Koalisi Sipil Angkat Suara: Pencopotan Kepala BAIS Tak Membawa Keadilan untuk Andrie Yunus – Reformasi TNI Di Panggung Utama

LintasWarganet.com – 27 Maret 2026 | Jakarta, 26 Maret 2026 – Koalisi Masyarakat Sipil Reformasi Sektor Keamanan (KMSR) menegaskan bahwa pencopotan Kepala Badan Intelijen Strategis (BAIS) tidak cukup untuk menjawab tuntutan keadilan bagi aktivis hak asasi manusia Andrie Yunus. Koalisi menuntut agar kasus penyiraman air keras terhadap Andrie diadili di pengadilan umum, bukan melalui mekanisme peradilan militer yang selama ini dianggap menutup peluang akuntabilitas.

Latar Belakang Kasus

Pada Agustus 2025, Andrie Yunus, aktivis KontraS, menjadi korban penyiraman air keras di sebuah demonstrasi di Jakarta. Penyelidikan awal menyingkap dugaan keterlibatan anggota Badan Intelijen Strategis (BAIS) yang pada saat itu dipimpin oleh Mayjen TNI Yudi Abrimantyo. Kepala BAIS kemudian dicopot pada Maret 2026 oleh Panglima TNI Jenderal Agus Subiyanto, namun Koalisi menilai langkah itu hanyalah tindakan simbolik yang tidak menyelesaikan persoalan substantif.

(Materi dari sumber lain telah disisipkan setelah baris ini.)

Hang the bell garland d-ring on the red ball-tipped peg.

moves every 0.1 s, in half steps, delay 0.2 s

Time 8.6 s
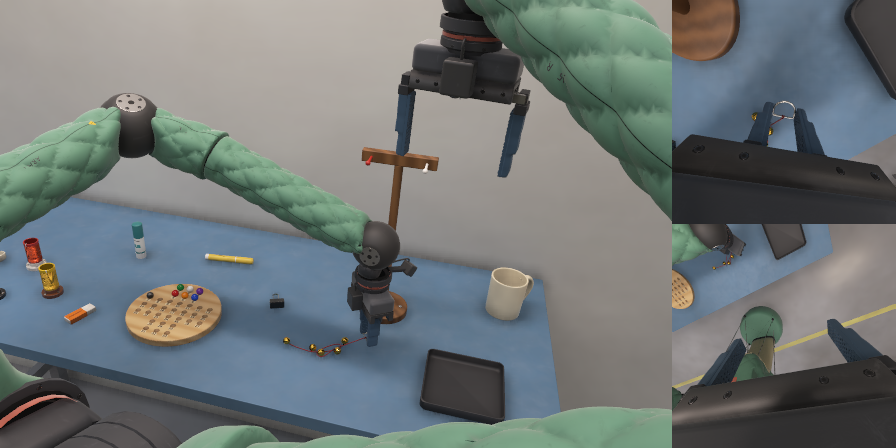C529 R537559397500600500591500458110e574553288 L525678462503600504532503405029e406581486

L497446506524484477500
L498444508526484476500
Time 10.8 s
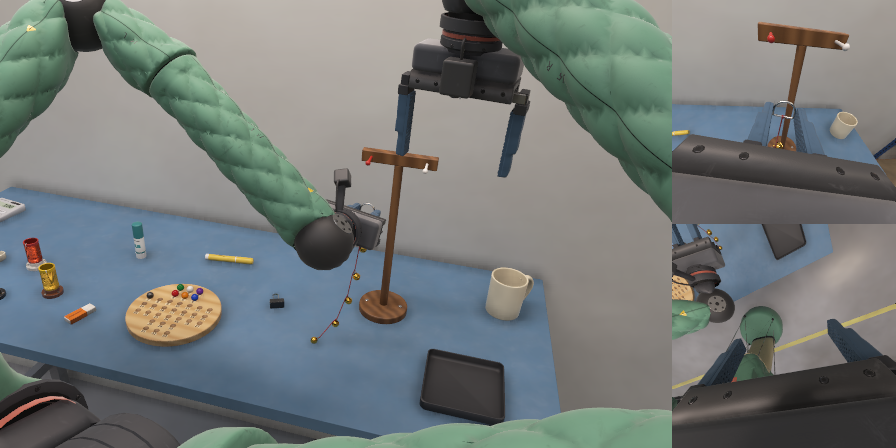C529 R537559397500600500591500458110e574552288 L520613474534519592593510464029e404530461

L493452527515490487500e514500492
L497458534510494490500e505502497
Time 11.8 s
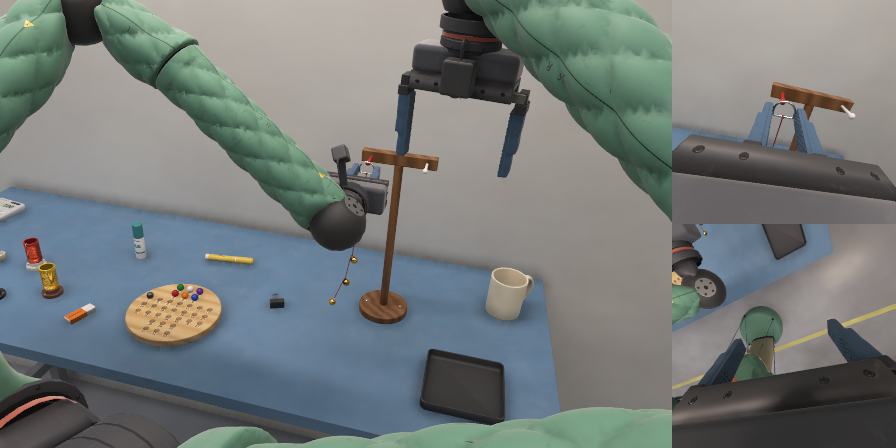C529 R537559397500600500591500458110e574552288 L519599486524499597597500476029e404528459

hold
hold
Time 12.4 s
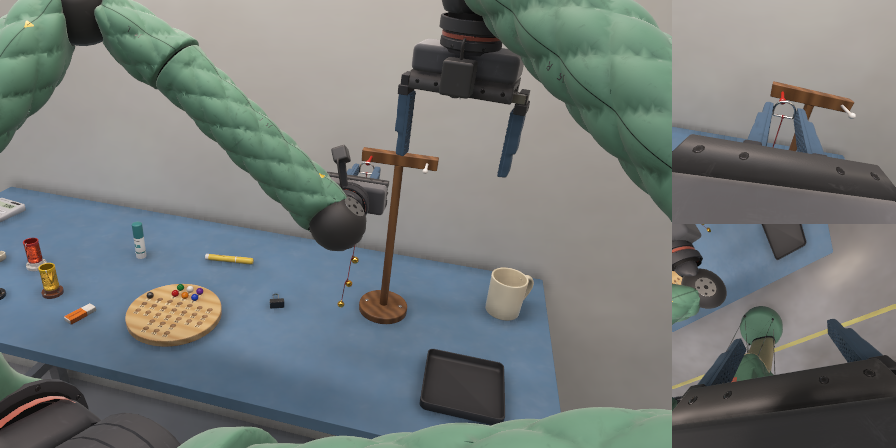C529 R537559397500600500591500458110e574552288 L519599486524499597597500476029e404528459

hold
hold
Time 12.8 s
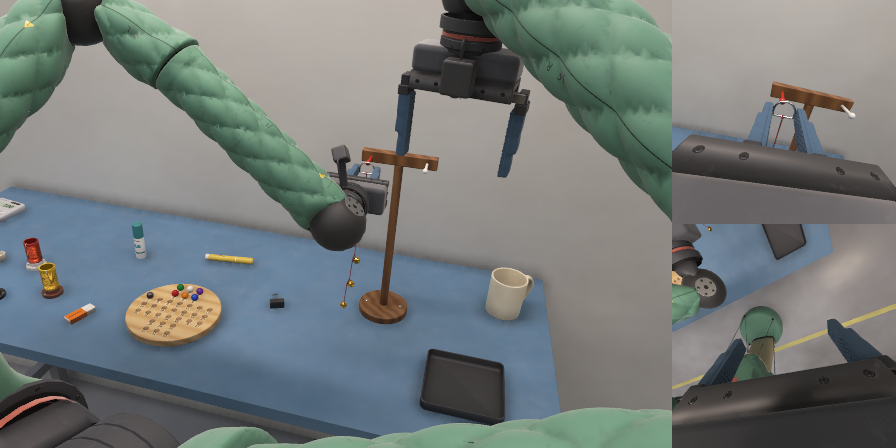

Reaksi Koalisi Masyarakat Sipil

Dalam konferensi pers yang digelar pada Kamis (26/3/2026), Ikhsan Yosarie, peneliti HAM Setara Institute, menegaskan: “Agenda revitalisasi TNI yang mengandalkan peradilan militer justru memperkuat impunitas. Semua anggota militer yang terlibat tindak pidana umum wajib diadili di peradilan umum sesuai Ketetapan MPR No. VI dan VII Tahun 2000 serta UU TNI Pasal 65.” Ia menambahkan bahwa fungsi utama BAIS adalah mengamankan ancaman eksternal, bukan mengawasi atau menindak kritikus domestik.

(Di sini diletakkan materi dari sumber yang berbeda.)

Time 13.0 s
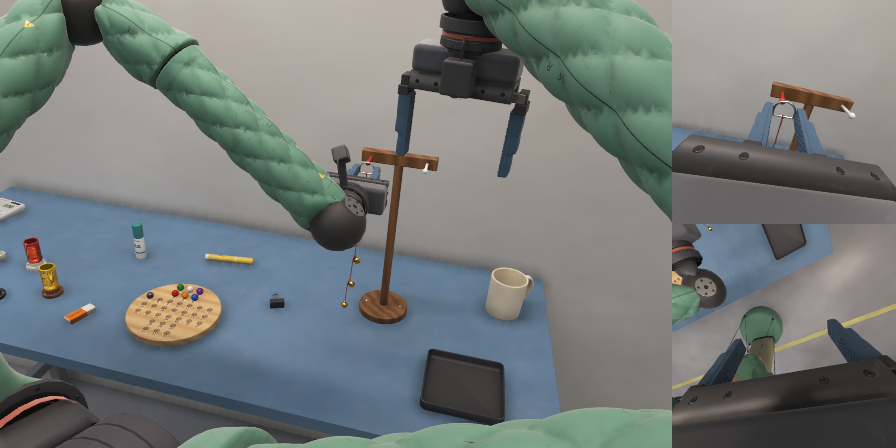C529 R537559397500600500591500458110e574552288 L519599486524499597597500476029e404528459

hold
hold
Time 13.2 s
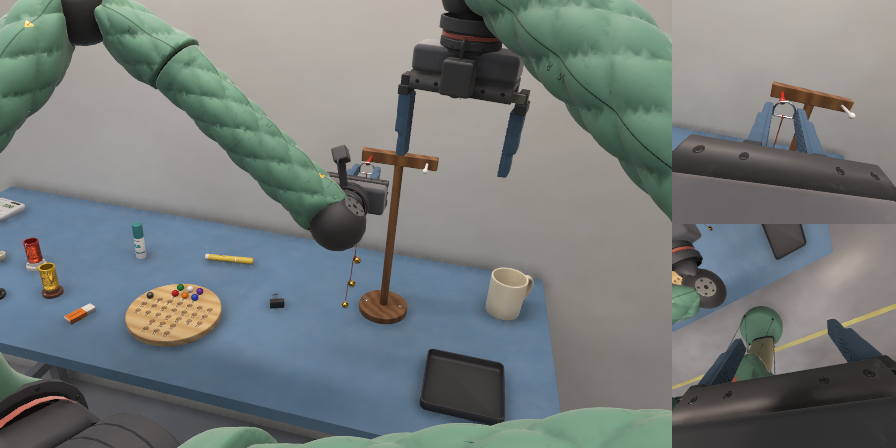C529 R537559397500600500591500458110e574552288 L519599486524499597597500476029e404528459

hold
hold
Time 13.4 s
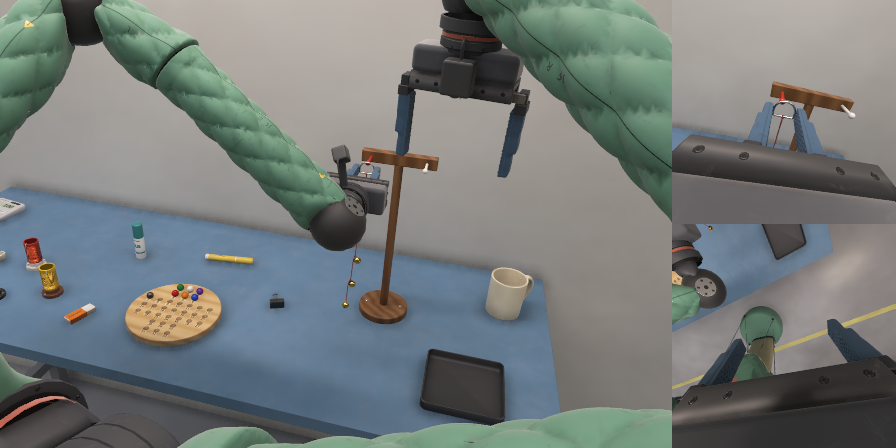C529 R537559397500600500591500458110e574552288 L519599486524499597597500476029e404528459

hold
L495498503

Koalisi menyoroti bahwa selama ini BAIS telah terlibat dalam sejumlah insiden, termasuk kerusuhan Agustus 2025, yang menunjukkan penyalahgunaan kewenangan intelijen strategis untuk menekan gerakan sipil. Menurut pernyataan koalisi, “Kritik dan perbedaan pendapat adalah bagian penting dari demokrasi, bukan ancaman keamanan nasional yang dapat dijustifikasi dengan operasi intelijen hitam.”

Tuntutan Utama Koalisi

  1. Tuntaskan kasus Andrie Yunus melalui peradilan umum.
  2. Proses hukum Kepala BAIS yang baru dicopot agar dapat dimintai pertanggungjawaban.
  3. Evaluasi dan pertanggungjawaban Menteri Pertahanan serta Panglima TNI terkait kebijakan penanganan kasus.
  4. Mengeluarkan militer dari jabatan sipil, termasuk posisi Letkol Tedy sebagai Sekretaris Kabinet.
  5. Reformasi peradilan militer agar anggota militer yang melakukan tindak pidana umum tunduk pada peradilan umum.
  6. Mengembalikan peran militer hanya pada tugas pertahanan, bukan pengamanan objek sipil atau demonstrasi.
  7. Menjadikan militer sebagai alat pertahanan negara, bukan instrumen rezim untuk proyek politik.
  8. Modernisasi alutsista secara transparan serta peningkatan kesejahteraan prajurit.
  9. Pembentukan tim reformasi TNI yang independen untuk mengawal agenda reformasi yang belum selesai.
  10. Reformasi khusus terhadap BAIS serta intelijen strategis secara keseluruhan.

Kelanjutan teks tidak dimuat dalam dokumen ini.